Chapter 70

After the fire, Ivy had never gone back to her father’s partner’s house.

She found herself there now. Unlike her own house, which she’d inherited from her father, Steve Neely’s place was—had been—a sprawling estate. Beautiful, worth seven figures, easy.

Eugene had been secretive about his work, as was to be expected.

Gene and Steve had spent the better part of their adult lives investigating the Riemann hypothesis, a way to map out all known prime numbers.

Solving the equation had widespread implications for everything from AI to cryptocurrency, to codebreaking, to financial markets.

The one million-dollar Clay Millennium Prize that was on permanent offer for the solution was a drop in the bucket, a mere hundred or thousand times less than the actual value. Governments, private investors, hedge funds, hell, even defense contractors would want the solution.

As Ivy pulled up to the burnt exterior of Steve Neely’s home, she closed her eyes. Thought about that night. As usual, her fingers started to ache where she’d burned herself.

Ivy had been visiting town after wrapping up her PhD when she’d gotten the desperate call from her father.

“Ivy—”

“Dad? Everything okay?”

“I need you to listen.”

Gene’s tone was all business. More so than usual. Ivy listened. Couldn’t believe what she was hearing. It was surreal. Like something out of a movie.

Two best friends, work colleagues, two of the smartest men on the planet, torn apart by the allure of money.

“I need you to come to me. I’m at Steve’s place. He—” There was a shout, the specific words indecipherable. When Gene spoke again, he did so in a mere whisper. “If anything happens to me, you need to save the work.”

“Dad? You’re scaring me.”

“Save the work, Ivy. Find Steve’s laptop. Please. It’s more important than either of us.”
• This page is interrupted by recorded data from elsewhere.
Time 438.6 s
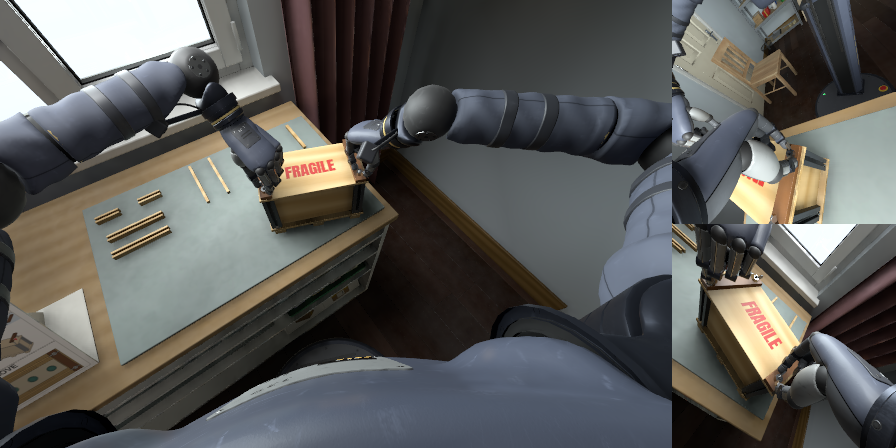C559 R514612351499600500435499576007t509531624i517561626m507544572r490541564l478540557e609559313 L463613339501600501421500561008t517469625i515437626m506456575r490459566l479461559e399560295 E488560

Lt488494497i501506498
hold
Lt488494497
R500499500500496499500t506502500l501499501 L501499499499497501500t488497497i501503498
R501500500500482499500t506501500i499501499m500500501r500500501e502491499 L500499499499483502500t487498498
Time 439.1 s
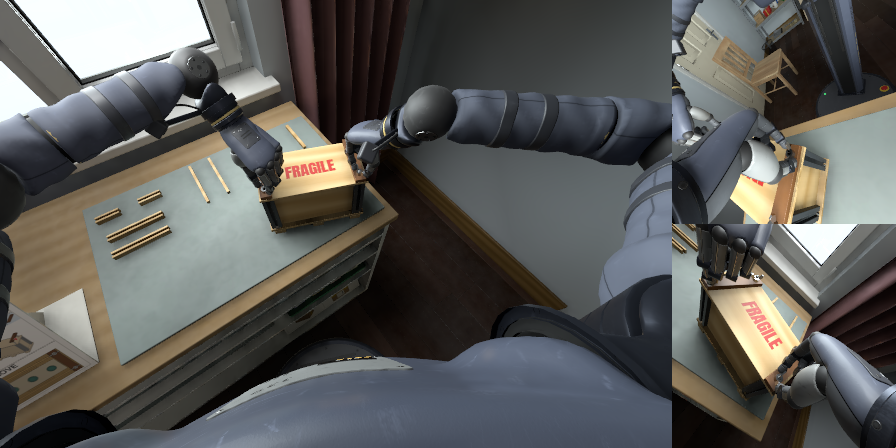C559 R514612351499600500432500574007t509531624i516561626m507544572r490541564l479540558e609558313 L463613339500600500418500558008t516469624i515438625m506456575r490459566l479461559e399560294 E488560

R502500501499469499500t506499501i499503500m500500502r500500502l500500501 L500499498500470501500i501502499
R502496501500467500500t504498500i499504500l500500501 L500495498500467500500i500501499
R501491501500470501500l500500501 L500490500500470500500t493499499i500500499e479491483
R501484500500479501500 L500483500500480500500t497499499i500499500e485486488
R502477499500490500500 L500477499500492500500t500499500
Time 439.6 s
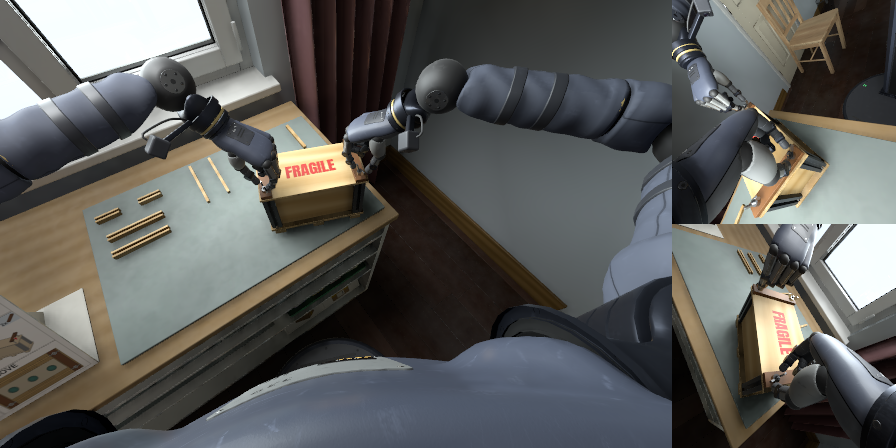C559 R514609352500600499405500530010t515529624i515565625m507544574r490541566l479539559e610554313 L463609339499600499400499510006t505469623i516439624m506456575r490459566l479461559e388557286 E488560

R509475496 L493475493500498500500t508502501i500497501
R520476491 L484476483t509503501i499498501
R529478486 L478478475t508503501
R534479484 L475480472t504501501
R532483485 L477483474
That was the last time she’d heard his voice. So much had changed that night.

Everything had changed.

Ivy got out of the car, walked toward the front door. She’d only been here twice before. That night and once about three months earlier.

They’d been on their way home from dinner out—one of the rare occasions that Gene had taken time off work to hang out with her—when he’d said he needed to stop at his partner’s to drop something off.

Ivy had been in awe of Steve’s house, so much larger and fancier than theirs. She’d made a comment to this effect, and Gene had replied by saying that his partner was less risk averse. Steve had been an early crypto adopter, had made a shit ton of money.

The place was dark now, the night disguising the soot smears that marred the brick walls.

Ivy was on high alert. She looked upward. The windows had been boarded up with particle board. The house was silent—deathly silent.

Ivy reached for the door, not expecting to find it unlocked. Surprised that it was. She opened it a crack.

“Anyone here?”

No answer.

Ivy opened the door wider and put one foot inside. She remembered the house. Remembered the layout, even though the fire in the kitchen had been blazing at the time.

This was . . . different.

Ivy was so confused by the gray drywall in front of her, the three doors, pristine white, side by side, each with a large number written on them in Sharpie—one, two, three—that she didn’t even realize she’d stepped all the way in.

And when the door clicked closed behind her, following by a soft, mechanical whir of the digital lock engaging, Ivy knew that she’d made a mistake.

A fatal mistake.

“Hello, Ivy,” a voice came from a speaker embedded behind her. “I’m surprised that it took you so long to come here.”